Documents d'orientation - Les propositions du gouvernement en matière de formation des chômeurs

Par - Le 16 octobre 2012.

“L'urgence de la situation exige, quelles que soient les évolutions institutionnelles à venir dans le cadre du nouvel acte de la décentralisation, la mise en place rapide de solutions opérationnelles, et concrètes qui permettent d'augmenter le taux d'accès des demandeurs d'emploi à la formation et de réduire les délais d'entrée en formation." Dans un “document-cadre relatif à l'accès à la formation des demandeurs d'emploi", le gouvernement détaille des propositions discutées au cours d'une réunion qui s'est tenue au ministère du Travail le 8 octobre, animée par Thierry Repentin, ministre délégué à la Formation professionnelle et à l'Apprentissage. Cette réunion rassemblait l'ensemble des participants à la table ronde “formation" de la conférence sociale des 9 et 10 juillet. Elle avait également pour thème l'accès à la qualification des jeunes, qui a fait l'objet d'un autre document-cadre (voir ci-dessous).

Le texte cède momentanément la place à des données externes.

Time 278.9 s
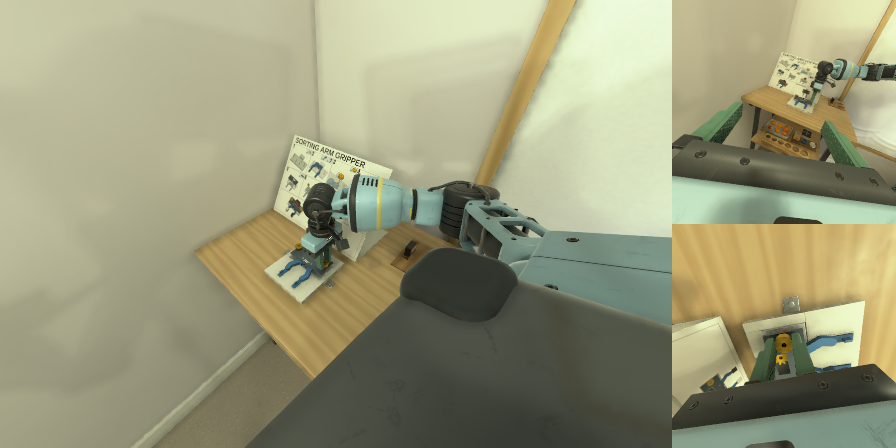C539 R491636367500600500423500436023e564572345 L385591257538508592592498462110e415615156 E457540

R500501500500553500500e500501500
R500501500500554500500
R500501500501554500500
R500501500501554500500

Celui relatif à la formation des demandeurs d'emploi met l'accent sur la coopération entre les acteurs territoriaux. Spécifiant que “l'urgence réside dans l'adoption dans chaque région d'une politique de territorialisation commune, s'appuyant sur un accord entre l'État, la Région, les Départements et les partenaires sociaux", pour la définition de territoires communs d'intervention. La constitution d'une “commande publique plus homogène", passe, pour l'État, l'Agefiph, Pôle emploi et les Régions, par le développement coordonné d'une “stratégie commune d'achats visant à coordonner les objectifs, publics, territoires, calendriers poursuivis, etc." Les Régions sont notamment “invitées à prendre toutes initiatives pour assurer cette coordination des achats de formation". Une coordination similaire des achats et financements de dispositifs complémentaires devrait être recherchée avec les partenaires sociaux pour ce qui concerne les actions qu'ils financent en direction des demandeurs d'emploi (POE collective, alternance, etc.).

Information sur l'offre

Les prescripteurs ont besoin de disposer d'une information exhaustive sur l'offre de formation existante. Pour pouvoir rapidement inscrire les demandeurs d'emploi, ils doivent aussi visualiser le calendrier du processus d'entrée (service d'information collective, etc.) et les places disponibles. “C'est ce constat qui a conduit à la mise en œuvre du projet d'un système d'information national sur l'offre de formation piloté par Centre Inffo, Dokelio", souligne le document d'orientation. Ce projet permettra à terme d'offrir à l'ensemble des acheteurs et des prescripteurs une visibilité nationale sur l'offre financée à l'attention des jeunes et des demandeurs d'emploi et l'offre mobilisable par les salariés et les particuliers, ainsi que le nombre de places disponibles en temps réel. “La mise en œuvre de ce dispositif doit s'appuyer sur une collaboration et une participation active de l'ensemble des acteurs, notamment des organismes de formation qui renseigneront directement les rubriques de l'entrepôt afin d'y faire apparaître leur offre, dans un partage des rôles clairs avec les Carif, notamment pour ce qui concerne le contrôle de la qualité des saisies et leur conformité au cahier des charges", explique le document d'orientation.

La qualité de l'offre

Près de 60 000 organismes ont eu une activité de formation en 2009 dont 15 450 ont exercé cette activité à titre principal. Sur ces données 52 % réalisent un chiffre d'affaires inférieur à 75 000 euros. Le grand nombre d'organismes et leur faible taille “amènent à une trop grande dispersion et fragmentation de l'offre de formation, qui nuit à sa visibilité", déplore le document d'orientation. Des évolutions réglementaires sont “possibles, pour renforcer les justifications à apporter par les organismes de formation lors de leur enregistrement à la préfecture de Région. Elles feront l'objet d'une concertation avec les organisations représentatives des organismes de formation dans les prochains mois", est-il annoncé.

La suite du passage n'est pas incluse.